Electronic glitches have been incorporated into every song, and they're irksome in the same way as disc-rot or vinyl scratches. Being generous, however, it does add something. Most extreme music in the black metal vein becomes numbing through constant pounding within relatively conventional structures. Liturgy uses these irritating jitters to set your teeth on edge before flinging you straight back into their assault. The result pauses so one can't become indifferent to the riff-rhythm-and-scream, but pauses that ratchet up the tension rather than relieving it. Of course, the glitching is still as annoying as hell. The band's use of electronic technology bears smoother fruit on interludes "Exaco I", "Exaco II", and "Exaco III". Each foregrounds an acoustic instrument then augments it, whether slurring the performance, underpinning it with samples, or blowing the sound up into something larger.

Attention has been drawn to Liturgy's lineup changes given a change in personnel can often yield freshness, or collapse previous greatness. Drummer Leo Didkovsky and bassist Tia Vincent-Clark fill spaces left by the departure of Greg Fox and Tyler Dusenbury, respectively, and do so without raising a single doubt about their impressive talents. By the same virtue, however, the questions asked of Liturgy have never been about instrumental competence, it's mostly about compositional decisions. It's a relief that H.A.Q.Q. can teeter on the brink of disaster over and again, then flip each song into a triumph. On "God of Love", there's a disappointing pastiche of orchestral soundtrack music that sounds like somber themes you've heard a dozen times but, just as you start to lose interest, the band smash into the most aggressive attack found anywhere on the album. It's breathtaking how hard they push, every motion is impossibly up-Up-UP through treble-heavy, arm-aching strumming, before finally it breaks into a freer period of off-kilter switches between alternating riffs.

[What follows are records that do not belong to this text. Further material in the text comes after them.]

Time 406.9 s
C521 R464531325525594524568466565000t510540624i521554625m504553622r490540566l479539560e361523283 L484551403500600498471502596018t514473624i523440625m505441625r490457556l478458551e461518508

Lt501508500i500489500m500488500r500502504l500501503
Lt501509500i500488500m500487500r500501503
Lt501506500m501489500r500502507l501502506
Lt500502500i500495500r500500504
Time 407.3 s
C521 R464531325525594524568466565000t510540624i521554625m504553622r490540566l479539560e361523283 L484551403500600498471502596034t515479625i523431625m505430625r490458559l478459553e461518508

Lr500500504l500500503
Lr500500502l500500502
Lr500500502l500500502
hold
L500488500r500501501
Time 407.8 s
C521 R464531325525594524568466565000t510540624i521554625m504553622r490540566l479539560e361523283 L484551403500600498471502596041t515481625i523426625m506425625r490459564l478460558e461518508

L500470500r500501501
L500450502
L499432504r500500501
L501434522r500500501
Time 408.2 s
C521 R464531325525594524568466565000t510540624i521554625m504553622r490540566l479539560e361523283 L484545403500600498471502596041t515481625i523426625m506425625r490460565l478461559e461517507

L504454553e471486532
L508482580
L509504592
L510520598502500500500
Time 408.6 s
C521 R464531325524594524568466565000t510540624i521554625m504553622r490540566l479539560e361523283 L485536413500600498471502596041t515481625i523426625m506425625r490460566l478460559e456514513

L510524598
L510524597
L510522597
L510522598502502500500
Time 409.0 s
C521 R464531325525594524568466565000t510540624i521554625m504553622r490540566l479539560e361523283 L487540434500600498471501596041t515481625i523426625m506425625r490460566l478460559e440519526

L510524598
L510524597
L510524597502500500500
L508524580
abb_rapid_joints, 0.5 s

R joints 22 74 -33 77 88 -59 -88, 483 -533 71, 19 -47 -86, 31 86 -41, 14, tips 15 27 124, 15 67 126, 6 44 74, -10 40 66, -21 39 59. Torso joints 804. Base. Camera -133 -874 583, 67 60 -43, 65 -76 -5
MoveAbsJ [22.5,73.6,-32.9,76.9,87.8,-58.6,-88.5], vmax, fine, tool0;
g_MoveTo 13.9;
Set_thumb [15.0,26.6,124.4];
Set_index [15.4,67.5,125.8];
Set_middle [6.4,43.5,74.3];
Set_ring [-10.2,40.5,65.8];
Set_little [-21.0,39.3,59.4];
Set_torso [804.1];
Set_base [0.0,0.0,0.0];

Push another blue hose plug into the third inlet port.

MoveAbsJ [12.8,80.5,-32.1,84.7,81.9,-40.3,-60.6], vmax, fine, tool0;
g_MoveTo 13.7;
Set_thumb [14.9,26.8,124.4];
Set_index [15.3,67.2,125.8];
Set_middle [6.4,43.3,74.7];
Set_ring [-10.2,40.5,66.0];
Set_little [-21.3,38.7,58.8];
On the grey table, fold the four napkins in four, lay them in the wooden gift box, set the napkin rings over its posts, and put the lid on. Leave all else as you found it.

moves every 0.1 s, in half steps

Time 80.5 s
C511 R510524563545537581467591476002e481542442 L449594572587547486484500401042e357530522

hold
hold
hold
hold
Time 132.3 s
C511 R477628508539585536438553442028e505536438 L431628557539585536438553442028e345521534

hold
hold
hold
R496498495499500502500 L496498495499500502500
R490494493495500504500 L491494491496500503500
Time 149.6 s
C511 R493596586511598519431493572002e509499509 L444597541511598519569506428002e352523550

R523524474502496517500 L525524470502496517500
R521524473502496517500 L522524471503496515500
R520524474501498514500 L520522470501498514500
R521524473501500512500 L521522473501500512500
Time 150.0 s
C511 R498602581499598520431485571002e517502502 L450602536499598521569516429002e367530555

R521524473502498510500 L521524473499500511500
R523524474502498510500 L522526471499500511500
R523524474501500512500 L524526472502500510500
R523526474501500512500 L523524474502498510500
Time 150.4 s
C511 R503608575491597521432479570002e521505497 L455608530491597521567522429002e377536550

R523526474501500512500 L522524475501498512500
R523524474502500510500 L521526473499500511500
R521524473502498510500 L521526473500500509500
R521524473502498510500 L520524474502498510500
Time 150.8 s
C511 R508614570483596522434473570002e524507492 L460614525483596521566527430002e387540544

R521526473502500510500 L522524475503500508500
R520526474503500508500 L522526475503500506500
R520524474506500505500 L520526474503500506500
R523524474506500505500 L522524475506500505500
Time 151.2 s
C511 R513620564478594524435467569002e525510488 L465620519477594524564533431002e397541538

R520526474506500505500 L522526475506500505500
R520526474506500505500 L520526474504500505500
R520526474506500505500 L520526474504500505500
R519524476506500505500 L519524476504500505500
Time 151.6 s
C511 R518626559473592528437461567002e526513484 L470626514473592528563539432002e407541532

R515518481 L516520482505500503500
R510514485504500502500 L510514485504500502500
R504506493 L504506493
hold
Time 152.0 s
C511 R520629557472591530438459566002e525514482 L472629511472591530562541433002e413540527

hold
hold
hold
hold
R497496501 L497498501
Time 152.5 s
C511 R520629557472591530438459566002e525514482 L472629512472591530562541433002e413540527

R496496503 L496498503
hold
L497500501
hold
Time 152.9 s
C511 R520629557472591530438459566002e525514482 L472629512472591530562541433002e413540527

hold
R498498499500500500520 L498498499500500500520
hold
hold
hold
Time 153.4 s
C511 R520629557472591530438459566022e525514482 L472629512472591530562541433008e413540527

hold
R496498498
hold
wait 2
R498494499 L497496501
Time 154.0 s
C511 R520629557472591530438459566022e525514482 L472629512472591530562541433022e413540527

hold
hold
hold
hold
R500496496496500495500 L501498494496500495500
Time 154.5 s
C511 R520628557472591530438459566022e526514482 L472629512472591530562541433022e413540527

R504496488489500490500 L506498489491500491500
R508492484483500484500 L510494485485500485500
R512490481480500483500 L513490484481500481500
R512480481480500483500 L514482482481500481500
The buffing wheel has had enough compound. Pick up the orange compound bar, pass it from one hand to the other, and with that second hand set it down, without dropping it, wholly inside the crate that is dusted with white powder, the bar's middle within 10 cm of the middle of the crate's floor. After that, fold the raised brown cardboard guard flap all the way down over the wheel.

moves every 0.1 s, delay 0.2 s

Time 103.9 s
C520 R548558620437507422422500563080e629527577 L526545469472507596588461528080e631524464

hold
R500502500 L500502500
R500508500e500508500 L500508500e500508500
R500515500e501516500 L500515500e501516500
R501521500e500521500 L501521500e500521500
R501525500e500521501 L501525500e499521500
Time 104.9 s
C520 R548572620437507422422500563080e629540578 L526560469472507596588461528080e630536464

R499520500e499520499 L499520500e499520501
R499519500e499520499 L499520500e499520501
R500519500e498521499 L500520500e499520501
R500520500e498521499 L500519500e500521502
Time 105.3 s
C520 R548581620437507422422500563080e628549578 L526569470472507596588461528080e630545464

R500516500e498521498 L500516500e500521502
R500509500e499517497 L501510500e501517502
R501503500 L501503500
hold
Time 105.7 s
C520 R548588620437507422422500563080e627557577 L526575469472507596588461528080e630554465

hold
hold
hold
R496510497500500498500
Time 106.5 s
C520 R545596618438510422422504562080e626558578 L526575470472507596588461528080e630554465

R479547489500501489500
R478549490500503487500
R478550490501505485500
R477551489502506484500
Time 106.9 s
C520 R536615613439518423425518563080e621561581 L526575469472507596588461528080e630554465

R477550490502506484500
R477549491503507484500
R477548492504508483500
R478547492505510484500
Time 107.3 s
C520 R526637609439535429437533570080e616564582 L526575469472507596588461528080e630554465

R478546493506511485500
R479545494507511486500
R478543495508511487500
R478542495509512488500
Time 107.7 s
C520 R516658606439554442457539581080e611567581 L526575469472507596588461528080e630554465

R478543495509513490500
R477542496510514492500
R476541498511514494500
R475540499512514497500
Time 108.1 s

A similar threat of failure is visible on the title track "HAQQ", which spends its first minute patenting the new genre of "Transylvanian sea shanty" before, thankfully, the guitars kick in. There are so many intriguing ideas at work. The loop deployed partway through is the only stand-out use of electronic effects on the main songs. A back-forth choral harmony is pitched against Hunt-Hendrix's screams though this vocal layering is mostly crushed under the instrumental howl. Bernard Gann's fingering is nimble and erudite. The piano and bell outro is a beautiful payoff delivering the listener into ". . . .", which is the culmination of the "Exaco" suite before a solo guitar burns everything to cinders.